A retrospective, observational study using nasopharyngeal swab specimens from coronavirus disease (COVID-19) inpatients was conducted using Lumipulse SARS-CoV-2 antigen test. Diagnostic accuracy was examined for the early (up to 10 days after onset) and late (over 10 days after onset) stages. Time-course QAT changes and reverse-transcription quantitative polymerase chain reaction tests results were displayed as locally estimated scatterplot smoothing curve, and receiver operating characteristic curve (ROC) analysis was used to determine the appropriate cutoff value for differentiating the early and late stages.

RESULTS

We obtained 100 specimens from 68 COVID-19 patients, including 51 early-stage and 49 late-stage specimens.
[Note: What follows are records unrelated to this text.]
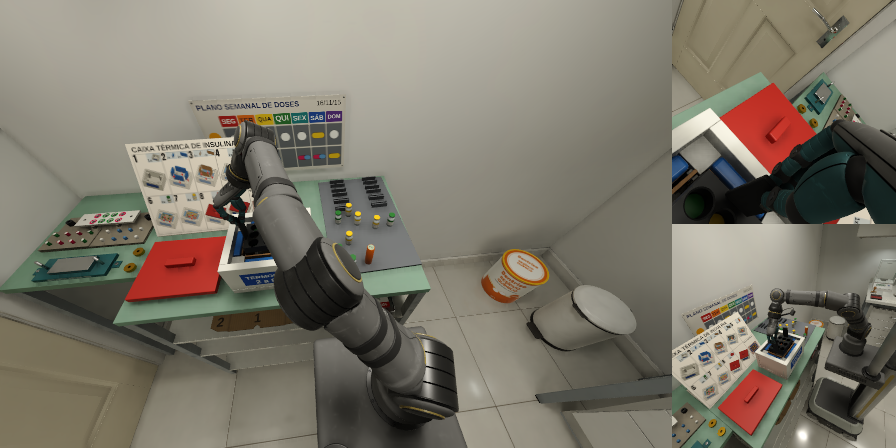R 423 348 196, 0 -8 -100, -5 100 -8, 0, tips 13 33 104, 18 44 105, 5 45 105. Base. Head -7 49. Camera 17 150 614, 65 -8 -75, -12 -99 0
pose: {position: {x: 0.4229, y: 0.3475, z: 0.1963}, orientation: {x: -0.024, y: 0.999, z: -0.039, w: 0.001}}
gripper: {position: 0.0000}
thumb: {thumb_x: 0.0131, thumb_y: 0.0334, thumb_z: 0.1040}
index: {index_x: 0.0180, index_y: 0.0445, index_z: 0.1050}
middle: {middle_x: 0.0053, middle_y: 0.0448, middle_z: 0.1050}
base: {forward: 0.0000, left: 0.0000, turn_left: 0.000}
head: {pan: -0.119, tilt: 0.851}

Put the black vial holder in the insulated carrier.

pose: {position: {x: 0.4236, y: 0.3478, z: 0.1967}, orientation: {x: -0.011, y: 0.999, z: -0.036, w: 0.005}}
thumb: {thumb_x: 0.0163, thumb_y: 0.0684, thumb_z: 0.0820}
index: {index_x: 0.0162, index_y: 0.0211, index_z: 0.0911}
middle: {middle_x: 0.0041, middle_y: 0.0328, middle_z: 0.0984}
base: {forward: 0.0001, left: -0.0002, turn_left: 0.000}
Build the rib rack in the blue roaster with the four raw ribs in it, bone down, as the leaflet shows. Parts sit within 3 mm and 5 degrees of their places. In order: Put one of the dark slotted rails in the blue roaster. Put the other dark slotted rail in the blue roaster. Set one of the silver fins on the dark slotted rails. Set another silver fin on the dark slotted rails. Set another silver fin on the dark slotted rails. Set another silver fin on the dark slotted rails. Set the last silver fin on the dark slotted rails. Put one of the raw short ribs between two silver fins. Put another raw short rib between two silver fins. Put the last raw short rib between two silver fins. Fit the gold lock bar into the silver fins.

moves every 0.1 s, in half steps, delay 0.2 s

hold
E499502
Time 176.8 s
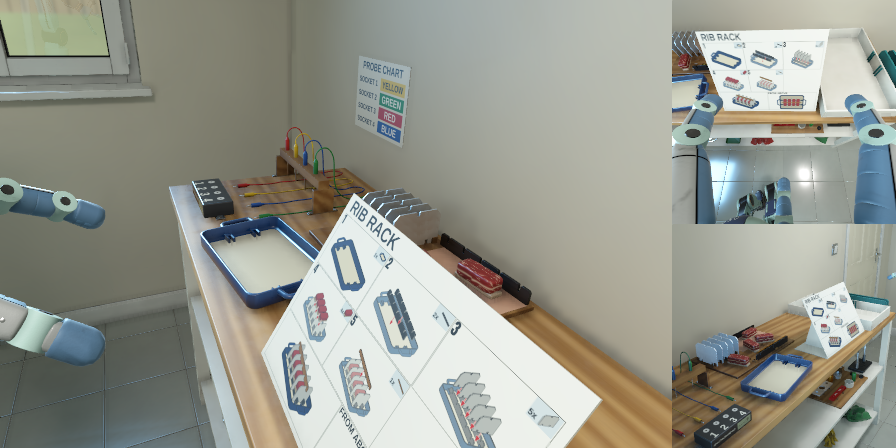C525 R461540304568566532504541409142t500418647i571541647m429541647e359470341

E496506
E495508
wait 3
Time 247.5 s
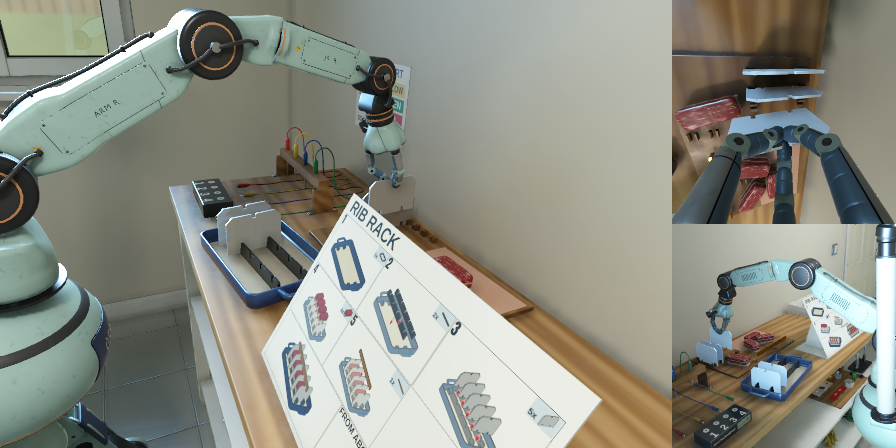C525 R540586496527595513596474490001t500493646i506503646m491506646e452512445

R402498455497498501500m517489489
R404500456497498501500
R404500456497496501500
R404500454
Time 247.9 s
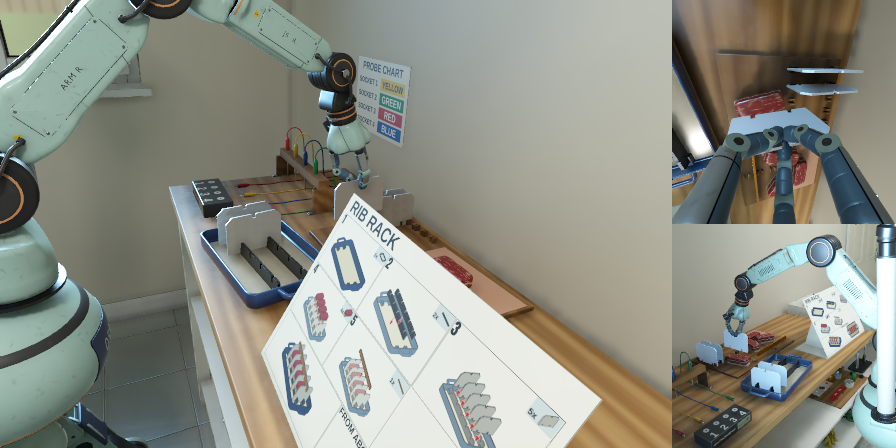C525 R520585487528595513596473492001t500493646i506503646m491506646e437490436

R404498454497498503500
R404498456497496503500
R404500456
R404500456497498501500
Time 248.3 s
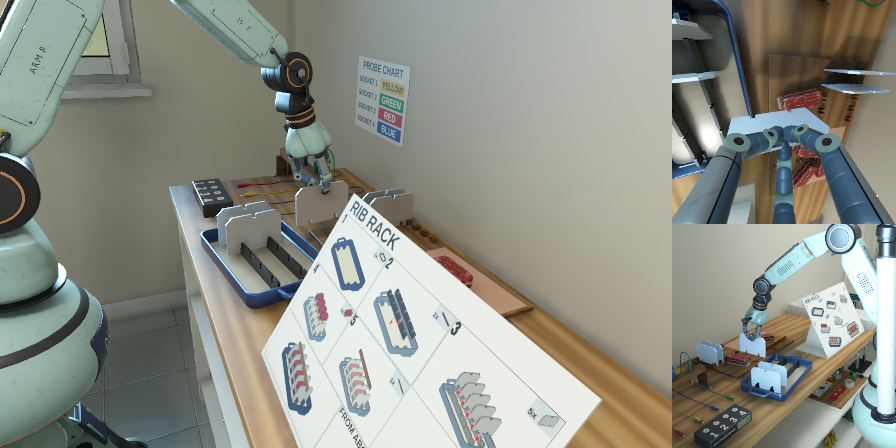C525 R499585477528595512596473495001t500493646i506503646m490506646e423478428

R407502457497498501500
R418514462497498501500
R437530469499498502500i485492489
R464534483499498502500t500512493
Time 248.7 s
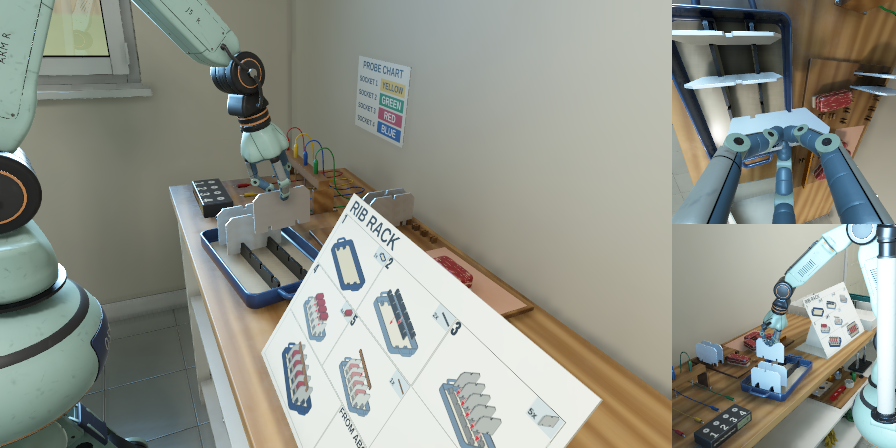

QAT sensitivity and specificity were 0.82 (0.72-0.90) and 0.95 (0.75-0.99) for all periods, 0.93 (0.82-0.98) and 1.00 (0.39-1.00) for the early stage, and 0.66 (0.48-0.82) and 0.93 (0.69-0.99) for the late stage, respectively. The ROC analysis indicated an ideal cutoff value of 6.93 pg/mL for distinguishing early-from late-stage specimens. The sensitivity, specificity, positive predictive value, and negative predictive value for predicting the late stage were 0.76 (0.61-0.87), 0.76 (0.63-0.87), 0.76 (0.61-0.87), and 0.76 (0.63-0.87).

CONCLUSIONS

QAT has favorable diagnostic accuracy in the early COVID-19 stages. In addition, an appropriate cutoff point can potentially facilitate rapid identification of noncontagious patients.